In terms of land bank, OSK Property has about 1,978 acres of undeveloped parcels in Malaysia and Melbourne, which translates into a GDV of RM14.7 billion.

“As a property developer, we don’t stop looking for land. We feel that we will need to have at least one to two more townships, as during the worst of times, our township developments surprisingly have done exceptionally well. This has prompted us to focus on looking for more township land outside the Greater Klang Valley,” says Ong.

“We have another piece of land [measuring 4.35 acres] in Taman Melawati, just across the road from LEA by the Hills. If LEA does well, we plan to launch our second project there. We also have a new 15.4-acre parcel in Shah Alam near the stadium that we bought from Naza TTDI and another 10-acre tract in Sentul.”

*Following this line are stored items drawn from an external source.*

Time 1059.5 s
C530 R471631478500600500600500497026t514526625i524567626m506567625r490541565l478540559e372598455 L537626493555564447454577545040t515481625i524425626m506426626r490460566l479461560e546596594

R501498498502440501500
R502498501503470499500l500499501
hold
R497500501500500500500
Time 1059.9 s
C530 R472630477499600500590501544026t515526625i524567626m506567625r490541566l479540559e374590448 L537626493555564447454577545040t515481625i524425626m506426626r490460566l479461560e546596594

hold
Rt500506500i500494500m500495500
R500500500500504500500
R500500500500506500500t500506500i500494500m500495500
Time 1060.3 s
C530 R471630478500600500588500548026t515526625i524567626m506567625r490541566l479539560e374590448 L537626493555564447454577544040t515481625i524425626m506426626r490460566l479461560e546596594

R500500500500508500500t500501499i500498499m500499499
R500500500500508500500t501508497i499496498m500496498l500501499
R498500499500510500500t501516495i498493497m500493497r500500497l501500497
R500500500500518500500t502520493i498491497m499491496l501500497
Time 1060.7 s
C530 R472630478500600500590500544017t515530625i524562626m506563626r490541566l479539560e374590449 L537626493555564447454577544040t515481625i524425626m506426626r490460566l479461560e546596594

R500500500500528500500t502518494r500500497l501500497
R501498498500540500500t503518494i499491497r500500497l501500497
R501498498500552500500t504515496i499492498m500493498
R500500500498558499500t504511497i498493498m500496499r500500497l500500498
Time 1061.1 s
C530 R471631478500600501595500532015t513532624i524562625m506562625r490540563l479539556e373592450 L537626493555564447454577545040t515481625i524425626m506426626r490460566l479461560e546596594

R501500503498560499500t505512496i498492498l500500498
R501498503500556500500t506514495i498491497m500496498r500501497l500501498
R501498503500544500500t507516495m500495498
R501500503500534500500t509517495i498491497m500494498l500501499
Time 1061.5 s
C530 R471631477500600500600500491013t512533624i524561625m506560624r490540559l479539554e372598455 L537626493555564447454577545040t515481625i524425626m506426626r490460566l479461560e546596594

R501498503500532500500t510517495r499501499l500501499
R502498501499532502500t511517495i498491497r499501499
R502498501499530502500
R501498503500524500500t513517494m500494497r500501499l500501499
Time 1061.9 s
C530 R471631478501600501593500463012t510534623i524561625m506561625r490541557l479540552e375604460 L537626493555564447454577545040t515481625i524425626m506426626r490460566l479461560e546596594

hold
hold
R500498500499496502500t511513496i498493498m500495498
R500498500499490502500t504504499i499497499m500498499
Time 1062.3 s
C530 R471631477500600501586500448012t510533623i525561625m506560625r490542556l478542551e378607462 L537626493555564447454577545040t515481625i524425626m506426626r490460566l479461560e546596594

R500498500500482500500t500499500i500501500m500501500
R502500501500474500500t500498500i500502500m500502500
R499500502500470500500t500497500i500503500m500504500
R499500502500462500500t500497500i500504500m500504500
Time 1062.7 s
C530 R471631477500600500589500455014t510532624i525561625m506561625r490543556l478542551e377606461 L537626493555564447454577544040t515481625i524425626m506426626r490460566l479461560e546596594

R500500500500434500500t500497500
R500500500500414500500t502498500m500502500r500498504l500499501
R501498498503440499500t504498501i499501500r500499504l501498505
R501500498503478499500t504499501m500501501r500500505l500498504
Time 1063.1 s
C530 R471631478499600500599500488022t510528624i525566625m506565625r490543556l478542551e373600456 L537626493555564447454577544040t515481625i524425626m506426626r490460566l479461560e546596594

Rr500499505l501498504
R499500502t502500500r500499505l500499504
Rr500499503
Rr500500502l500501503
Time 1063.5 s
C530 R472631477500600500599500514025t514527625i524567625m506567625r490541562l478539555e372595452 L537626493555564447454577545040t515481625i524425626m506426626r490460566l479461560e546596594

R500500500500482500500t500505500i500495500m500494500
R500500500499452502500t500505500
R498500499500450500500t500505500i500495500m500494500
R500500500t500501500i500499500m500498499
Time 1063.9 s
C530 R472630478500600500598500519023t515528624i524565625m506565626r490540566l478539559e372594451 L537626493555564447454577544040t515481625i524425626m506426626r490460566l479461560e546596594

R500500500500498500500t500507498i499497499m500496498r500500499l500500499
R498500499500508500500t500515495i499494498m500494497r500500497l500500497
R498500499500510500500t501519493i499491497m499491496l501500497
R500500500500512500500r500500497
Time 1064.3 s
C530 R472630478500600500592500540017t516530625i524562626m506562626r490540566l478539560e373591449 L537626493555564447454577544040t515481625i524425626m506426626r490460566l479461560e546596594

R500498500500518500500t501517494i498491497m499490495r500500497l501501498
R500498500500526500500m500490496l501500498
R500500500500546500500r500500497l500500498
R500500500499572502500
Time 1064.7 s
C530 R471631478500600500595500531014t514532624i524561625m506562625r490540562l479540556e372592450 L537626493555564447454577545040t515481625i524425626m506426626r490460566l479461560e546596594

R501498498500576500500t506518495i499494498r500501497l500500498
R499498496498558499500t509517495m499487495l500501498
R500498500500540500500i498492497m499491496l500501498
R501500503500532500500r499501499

Moving forward, OSK Property remains committed to building affordable homes. “In every location we go to, we talk about essential homes and ensure that we control our costs. We want to develop products that we can price affordably, which means when compared with similar products in that location, our prices are set to be fair,” he says.

“For example, we are conscious of the type of facilities we provide and the cost of maintaining these facilities. Our focus remains the same, with the goal of providing value-focused products in each location we are in.”